杜桥听出徐兰娟话里有话,便直视着她,说:“你有什么话直说,别阴阳怪气的让人莫名其妙!”
徐兰娟厚颜无耻地说:“我一直以为你是个明白人,现在看来并不怎么明白,那我就告诉你吧。我是一个女人,年轻、漂亮的女人,这是我的优势,我不可能不利用我的优势让自己活得快乐一点。和你好上了兴许是一个机会,所以我无论如何不能放弃……”

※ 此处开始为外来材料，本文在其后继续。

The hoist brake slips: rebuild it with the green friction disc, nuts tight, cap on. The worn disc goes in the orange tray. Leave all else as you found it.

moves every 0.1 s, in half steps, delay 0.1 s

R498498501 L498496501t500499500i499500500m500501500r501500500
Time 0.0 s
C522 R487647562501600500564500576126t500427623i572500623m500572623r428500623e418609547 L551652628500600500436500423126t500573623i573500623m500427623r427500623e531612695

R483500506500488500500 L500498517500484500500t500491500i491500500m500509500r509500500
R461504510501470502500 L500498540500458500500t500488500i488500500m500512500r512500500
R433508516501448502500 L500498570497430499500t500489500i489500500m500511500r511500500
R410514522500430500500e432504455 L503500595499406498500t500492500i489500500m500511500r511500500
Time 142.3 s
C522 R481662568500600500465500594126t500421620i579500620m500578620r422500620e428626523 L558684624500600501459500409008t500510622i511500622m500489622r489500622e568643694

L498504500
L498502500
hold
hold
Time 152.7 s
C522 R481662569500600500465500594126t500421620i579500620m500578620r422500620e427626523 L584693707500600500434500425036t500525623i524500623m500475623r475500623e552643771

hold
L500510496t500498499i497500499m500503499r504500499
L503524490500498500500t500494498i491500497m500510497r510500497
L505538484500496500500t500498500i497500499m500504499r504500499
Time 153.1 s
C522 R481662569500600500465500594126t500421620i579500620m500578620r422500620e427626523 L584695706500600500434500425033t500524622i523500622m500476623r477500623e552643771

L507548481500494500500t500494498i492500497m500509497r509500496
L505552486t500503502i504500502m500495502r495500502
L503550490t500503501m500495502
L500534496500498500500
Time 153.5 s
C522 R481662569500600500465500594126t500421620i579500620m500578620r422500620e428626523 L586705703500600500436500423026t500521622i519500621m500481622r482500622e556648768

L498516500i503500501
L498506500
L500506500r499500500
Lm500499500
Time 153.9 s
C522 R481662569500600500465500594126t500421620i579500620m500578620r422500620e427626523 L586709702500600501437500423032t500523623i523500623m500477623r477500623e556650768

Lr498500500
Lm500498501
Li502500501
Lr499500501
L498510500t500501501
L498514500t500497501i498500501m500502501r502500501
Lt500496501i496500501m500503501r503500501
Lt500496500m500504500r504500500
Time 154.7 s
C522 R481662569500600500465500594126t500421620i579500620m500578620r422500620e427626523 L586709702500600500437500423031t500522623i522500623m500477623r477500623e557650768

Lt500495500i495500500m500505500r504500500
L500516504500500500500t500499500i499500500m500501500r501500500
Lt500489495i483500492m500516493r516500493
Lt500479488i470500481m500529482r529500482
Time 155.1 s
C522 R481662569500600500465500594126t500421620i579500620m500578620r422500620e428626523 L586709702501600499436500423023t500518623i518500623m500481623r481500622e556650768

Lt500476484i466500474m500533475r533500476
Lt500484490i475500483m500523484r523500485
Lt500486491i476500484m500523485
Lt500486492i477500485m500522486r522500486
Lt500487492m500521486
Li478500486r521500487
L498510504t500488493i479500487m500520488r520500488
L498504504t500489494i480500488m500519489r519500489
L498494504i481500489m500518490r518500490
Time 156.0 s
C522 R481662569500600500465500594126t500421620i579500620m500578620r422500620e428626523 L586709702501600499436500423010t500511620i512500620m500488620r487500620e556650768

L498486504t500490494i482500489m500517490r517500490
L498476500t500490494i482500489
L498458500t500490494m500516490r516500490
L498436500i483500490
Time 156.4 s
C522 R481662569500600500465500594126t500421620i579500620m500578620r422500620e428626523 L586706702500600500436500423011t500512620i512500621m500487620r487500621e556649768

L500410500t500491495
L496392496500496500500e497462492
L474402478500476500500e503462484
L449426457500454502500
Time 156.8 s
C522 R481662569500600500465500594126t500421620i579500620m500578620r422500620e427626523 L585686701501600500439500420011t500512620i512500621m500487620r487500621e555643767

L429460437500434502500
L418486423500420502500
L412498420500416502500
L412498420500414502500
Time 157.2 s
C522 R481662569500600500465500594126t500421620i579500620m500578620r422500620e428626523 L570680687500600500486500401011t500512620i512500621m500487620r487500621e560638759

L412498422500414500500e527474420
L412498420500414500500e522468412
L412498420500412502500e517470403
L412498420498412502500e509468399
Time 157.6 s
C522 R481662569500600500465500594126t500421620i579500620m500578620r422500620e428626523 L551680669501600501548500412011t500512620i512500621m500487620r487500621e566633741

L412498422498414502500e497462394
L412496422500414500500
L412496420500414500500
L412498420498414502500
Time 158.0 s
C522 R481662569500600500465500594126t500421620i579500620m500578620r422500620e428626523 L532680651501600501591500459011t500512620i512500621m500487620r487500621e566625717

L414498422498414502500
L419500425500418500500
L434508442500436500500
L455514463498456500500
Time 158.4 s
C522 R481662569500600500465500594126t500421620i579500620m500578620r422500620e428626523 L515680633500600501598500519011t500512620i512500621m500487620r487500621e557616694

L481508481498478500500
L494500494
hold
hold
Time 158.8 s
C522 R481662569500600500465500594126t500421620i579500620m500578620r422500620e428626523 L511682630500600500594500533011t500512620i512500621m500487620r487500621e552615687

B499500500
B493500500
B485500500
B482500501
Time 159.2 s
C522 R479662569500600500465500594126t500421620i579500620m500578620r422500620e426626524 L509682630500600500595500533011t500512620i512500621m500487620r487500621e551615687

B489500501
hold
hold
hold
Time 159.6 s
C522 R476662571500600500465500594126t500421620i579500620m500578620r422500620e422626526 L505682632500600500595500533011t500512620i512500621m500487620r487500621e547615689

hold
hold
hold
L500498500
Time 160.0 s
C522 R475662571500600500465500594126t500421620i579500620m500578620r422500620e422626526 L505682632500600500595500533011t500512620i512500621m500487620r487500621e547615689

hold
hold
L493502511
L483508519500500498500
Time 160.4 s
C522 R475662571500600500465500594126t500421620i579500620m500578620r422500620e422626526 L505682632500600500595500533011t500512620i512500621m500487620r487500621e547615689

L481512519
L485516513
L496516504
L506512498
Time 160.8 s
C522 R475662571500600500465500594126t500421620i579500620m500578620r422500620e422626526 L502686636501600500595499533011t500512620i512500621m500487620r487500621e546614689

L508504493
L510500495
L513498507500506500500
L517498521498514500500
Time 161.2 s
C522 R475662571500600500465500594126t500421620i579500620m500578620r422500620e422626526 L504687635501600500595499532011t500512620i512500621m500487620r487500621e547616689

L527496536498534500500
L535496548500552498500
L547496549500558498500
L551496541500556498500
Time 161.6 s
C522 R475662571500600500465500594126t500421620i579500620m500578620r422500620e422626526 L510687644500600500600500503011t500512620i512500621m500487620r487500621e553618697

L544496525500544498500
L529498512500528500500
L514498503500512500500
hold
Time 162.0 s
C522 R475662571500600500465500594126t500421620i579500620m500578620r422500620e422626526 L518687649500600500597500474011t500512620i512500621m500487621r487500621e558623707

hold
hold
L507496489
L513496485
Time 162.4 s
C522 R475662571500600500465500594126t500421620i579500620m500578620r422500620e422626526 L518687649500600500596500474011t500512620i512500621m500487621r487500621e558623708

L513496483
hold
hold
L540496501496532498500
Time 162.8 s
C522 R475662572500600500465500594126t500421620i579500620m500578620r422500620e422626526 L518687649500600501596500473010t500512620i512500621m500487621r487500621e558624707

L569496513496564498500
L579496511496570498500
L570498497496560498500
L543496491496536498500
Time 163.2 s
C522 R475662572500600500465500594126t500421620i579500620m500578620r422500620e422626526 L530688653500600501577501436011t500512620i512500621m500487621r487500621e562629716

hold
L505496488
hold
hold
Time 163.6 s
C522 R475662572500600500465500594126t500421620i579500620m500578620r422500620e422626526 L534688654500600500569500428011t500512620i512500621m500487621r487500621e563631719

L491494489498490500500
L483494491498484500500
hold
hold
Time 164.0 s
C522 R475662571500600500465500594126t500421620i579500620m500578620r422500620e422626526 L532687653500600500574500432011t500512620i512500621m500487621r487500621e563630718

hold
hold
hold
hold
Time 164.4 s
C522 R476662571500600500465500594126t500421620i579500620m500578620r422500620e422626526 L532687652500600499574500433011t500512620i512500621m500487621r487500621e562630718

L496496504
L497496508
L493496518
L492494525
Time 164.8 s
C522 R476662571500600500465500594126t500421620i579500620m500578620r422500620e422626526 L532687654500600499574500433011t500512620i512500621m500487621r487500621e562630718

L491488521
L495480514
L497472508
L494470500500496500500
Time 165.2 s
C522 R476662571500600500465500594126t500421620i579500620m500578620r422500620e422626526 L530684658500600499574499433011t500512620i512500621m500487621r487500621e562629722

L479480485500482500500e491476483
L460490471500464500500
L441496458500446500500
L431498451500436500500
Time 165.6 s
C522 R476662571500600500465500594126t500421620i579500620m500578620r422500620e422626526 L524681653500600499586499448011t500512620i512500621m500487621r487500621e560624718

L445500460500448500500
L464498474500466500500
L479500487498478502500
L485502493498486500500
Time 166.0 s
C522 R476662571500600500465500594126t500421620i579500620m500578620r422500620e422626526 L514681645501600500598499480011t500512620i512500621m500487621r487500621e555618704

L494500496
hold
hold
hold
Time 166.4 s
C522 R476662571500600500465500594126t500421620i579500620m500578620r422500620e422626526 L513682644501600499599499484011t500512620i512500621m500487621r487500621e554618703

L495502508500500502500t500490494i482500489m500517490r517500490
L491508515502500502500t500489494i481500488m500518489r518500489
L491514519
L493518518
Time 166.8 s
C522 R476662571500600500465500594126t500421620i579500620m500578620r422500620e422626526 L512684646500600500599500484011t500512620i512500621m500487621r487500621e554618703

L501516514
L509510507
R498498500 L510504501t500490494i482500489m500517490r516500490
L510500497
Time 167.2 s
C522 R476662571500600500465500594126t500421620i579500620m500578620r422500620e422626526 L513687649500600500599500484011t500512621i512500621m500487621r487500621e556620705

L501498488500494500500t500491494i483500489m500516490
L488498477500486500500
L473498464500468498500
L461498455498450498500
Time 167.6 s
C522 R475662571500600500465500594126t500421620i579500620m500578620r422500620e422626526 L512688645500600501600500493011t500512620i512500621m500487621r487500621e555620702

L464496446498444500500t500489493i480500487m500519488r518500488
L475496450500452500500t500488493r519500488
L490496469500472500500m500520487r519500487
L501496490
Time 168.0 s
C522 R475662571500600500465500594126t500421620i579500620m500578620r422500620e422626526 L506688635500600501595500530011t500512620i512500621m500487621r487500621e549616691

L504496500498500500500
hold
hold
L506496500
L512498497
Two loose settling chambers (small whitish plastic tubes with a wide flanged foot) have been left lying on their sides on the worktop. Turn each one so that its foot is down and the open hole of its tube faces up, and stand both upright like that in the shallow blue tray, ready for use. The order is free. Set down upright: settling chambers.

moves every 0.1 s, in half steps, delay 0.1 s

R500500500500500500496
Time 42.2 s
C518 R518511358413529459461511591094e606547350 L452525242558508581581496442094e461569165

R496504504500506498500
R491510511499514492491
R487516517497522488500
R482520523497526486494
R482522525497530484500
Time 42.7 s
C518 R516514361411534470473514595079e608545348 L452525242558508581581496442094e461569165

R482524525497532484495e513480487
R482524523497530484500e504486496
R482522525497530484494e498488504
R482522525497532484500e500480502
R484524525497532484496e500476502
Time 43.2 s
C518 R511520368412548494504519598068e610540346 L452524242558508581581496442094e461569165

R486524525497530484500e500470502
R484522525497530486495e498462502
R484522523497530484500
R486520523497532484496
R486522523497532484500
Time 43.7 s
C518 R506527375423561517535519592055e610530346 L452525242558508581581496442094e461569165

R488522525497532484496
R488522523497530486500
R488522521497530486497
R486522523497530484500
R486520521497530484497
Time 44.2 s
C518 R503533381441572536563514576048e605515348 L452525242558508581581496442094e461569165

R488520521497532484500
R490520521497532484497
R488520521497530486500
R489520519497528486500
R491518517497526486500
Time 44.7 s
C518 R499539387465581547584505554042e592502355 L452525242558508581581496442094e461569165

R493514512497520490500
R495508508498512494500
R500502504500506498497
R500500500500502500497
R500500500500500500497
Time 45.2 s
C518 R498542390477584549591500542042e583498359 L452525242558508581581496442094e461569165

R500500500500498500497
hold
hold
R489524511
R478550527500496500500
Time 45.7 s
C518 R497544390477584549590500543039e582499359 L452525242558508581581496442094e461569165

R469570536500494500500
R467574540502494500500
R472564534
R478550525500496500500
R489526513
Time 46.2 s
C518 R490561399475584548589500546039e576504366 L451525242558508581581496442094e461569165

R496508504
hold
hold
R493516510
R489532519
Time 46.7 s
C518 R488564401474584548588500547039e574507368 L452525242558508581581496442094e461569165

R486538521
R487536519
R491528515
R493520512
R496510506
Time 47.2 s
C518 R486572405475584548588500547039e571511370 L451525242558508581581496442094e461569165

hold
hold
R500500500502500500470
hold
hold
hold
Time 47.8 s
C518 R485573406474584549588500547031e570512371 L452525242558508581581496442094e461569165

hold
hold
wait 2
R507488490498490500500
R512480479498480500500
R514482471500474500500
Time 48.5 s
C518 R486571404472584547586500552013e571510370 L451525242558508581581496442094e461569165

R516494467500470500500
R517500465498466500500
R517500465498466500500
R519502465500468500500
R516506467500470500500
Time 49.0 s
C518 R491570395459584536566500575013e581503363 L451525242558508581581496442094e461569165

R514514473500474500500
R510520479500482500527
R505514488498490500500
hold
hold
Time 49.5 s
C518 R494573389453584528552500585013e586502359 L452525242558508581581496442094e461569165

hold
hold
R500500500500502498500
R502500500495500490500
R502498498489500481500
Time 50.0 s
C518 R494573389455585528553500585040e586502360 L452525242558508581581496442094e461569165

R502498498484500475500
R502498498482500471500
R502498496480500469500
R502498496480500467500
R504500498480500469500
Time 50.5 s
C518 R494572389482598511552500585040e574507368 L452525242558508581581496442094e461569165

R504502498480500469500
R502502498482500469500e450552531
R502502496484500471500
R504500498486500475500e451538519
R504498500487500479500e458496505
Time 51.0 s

杜桥打断徐兰娟的话,说:“算了,我不想听你说这些对我来说没有任何意义的话,反正我眼下没有钱再给你了。可话又说回来,你和我在一起呆这么多天了,不会一点儿情分也没有吧?”
徐兰娟的口气有所缓和地说:“说实话,杜桥,你很让我动心,否则我是不会做你专职情人的。但这并不等于我改变了人生准则,你是个生意人,最懂得游戏规则。我们按照规则做事,你不会反对吧?”
一时间,杜桥不知道该如何反驳徐兰娟了,就挥了挥手,说:“你……你……随你怎样想、怎样说,反正我还是那句话,没有钱了!”
徐兰娟不在乎杜桥耍赖,也不相信杜桥的话,问:“杜桥,我怎么能够相信你的话呢?”
杜桥霍地坐起了身,一把把徐兰娟推到床下,大声训斥道:“你他妈的有完没完哪?给我滚一边儿去!”
徐兰娟冷不防地跌了个仰面朝天,她在地上翻了个身,爬起来,一只手揉着摔疼了的腰部,一只手指着杜桥,像一头吃了亏的母狮子一样恼羞成怒地说:“好啊,杜桥,你对我翻脸了,你他妈打老娘……”
在徐兰娟的骂声中,一阵敲门声响了起来。杜桥下床,从门缝往外望了一眼,马上打开了房门,马三儿走了进来。